Explanation of Responses:

* If the form is filed by more than one reporting person, see Instruction 5(b)(v).
** Intentional misstatements or omissions of facts constitute Federal Criminal Violations. See 18 U.S.C. 1001 and 15 U.S.C. 78ff(a).
(1) This Form 3 amendment is being filed to update the original Form 3 filed on April 1, 2016. Appaloosa LP, a Delaware limited partnership ("ALP"), filed a Form 3 on April 1, 2016 based on the outstanding number of shares of Class A common stock, par value $0.01 ("Class A Common Stock"), as of October 31, 2015, as reported in TerraForm Power, Inc.'s (the "Issuer") Form 10-Q filed with the Securities and Exchange Commission on November 9, 2015. As of May 5, 2016, the Issuer had not publicly updated its outstanding number of shares of Class A Common Stock, since that prior Form 10-Q filing. However, the Issuer's controlling shareholder, SunEdison, Inc., was aware of and was party to the December 29, 2015 transaction which resulted in, the increase in the number of the Issuer's outstanding shares of the Class A Common Stock, and SunEdison, Inc. disclosed the increased share number in its bankruptcy filing on April 21, 2016.
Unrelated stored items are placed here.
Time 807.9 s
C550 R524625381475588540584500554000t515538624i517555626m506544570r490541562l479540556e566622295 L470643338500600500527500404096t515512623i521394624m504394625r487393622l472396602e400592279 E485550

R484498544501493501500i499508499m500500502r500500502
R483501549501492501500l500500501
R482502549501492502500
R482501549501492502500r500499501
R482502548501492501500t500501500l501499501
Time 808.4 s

(2) As of the date of this Form 3 amendment, the Issuer still has not filed any periodic report disclosing the increased number of shares of its Class A Common Stock. On May 5, 2016, representatives of the Issuer informed ALP in a telephonic conversation that as of January 29, 2016, it had 92,194,966 shares of Class A Common Stock outstanding, and that as of April 21, 2016, it had 91,280,208 shares of Class A Common Stock outstanding. Accordingly, ALP was never a 10% holder of the Class A Common Stock of the Issuer, and ALP is filing this Form 3 amendment to update the Form 3 filed on April 1, 2016 to report a decrease in their percentage ownership (but not a change of beneficial ownership) of the Class A Common Stock resulting solely from a previously unreported increase in the number of outstanding shares of Class A Common Stock.
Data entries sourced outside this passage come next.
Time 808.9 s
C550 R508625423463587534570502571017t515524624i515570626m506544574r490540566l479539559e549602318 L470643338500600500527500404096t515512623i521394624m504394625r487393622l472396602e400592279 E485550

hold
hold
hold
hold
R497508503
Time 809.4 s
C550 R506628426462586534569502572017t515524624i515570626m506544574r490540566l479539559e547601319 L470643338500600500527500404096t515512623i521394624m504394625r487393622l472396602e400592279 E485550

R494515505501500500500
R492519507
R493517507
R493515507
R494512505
(3) This report on Form 3 relates to the Class A Common Stock of the Issuer, held for the account of Appaloosa Investment Limited Partnership I, a Delaware limited partnership ("AILP"), and Palomino Master Ltd., a British Virgin Islands company ("Palomino Master"). ALP serves as investment adviser to each of AILP and Palomino Master. Appaloosa Management L.P., a Delaware limited partnership ("AMLP"), is the general partner of AILP; Appaloosa Partners Inc., a Delaware corporation ("API"), is the general partner of AMLP; and Appaloosa Capital Inc., a Delaware corporation ("ACI"), is the general partner of ALP. Mr. Tepper is sole stockholder and president of API and the controlling stockholder and president of ACI.
(4) As a result of the foregoing relationships, each of ALP, AMLP, ACI, API and Mr. Tepper may be deemed to have voting and dispositive power over the Class A Common Stock held for the account of AILP; and each of ALP, ACI and Mr. Tepper may be deemed to have voting and dispositive power over the Class A Common Stock held for the account of Palomino Master. Each of AILP, Palomino Master, AMLP, API, ALP, ACI and Mr. Tepper disclaims beneficial ownership of the reported shares of Class A Common Stock, except to the extent of such person's pecuniary interest therein, if any, and the inclusion of such shares in this report shall not be deemed an admission of beneficial ownership of any or all of the reported shares for purposes of Section 16 of the Exchange Act of 1934, as amended, or for any other purpose.